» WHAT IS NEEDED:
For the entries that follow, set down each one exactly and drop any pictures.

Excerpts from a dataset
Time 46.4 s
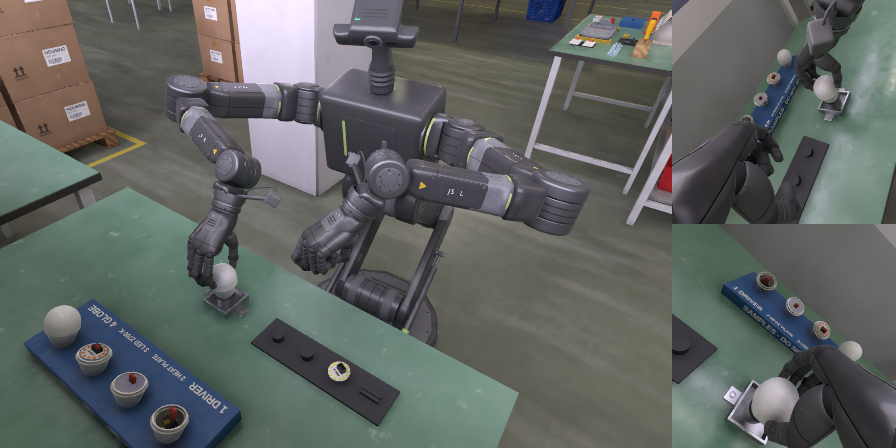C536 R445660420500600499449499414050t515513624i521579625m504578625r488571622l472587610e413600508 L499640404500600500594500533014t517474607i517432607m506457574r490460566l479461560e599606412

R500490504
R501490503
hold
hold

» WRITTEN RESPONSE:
Time 46.4 s
C536 R445660420500600499449499414050t515513624i521579625m504578625r488571622l472587610e413600508 L499640404500600500594500533014t517474607i517432607m506457574r490460566l479461560e599606412

R500490504
R501490503
hold
hold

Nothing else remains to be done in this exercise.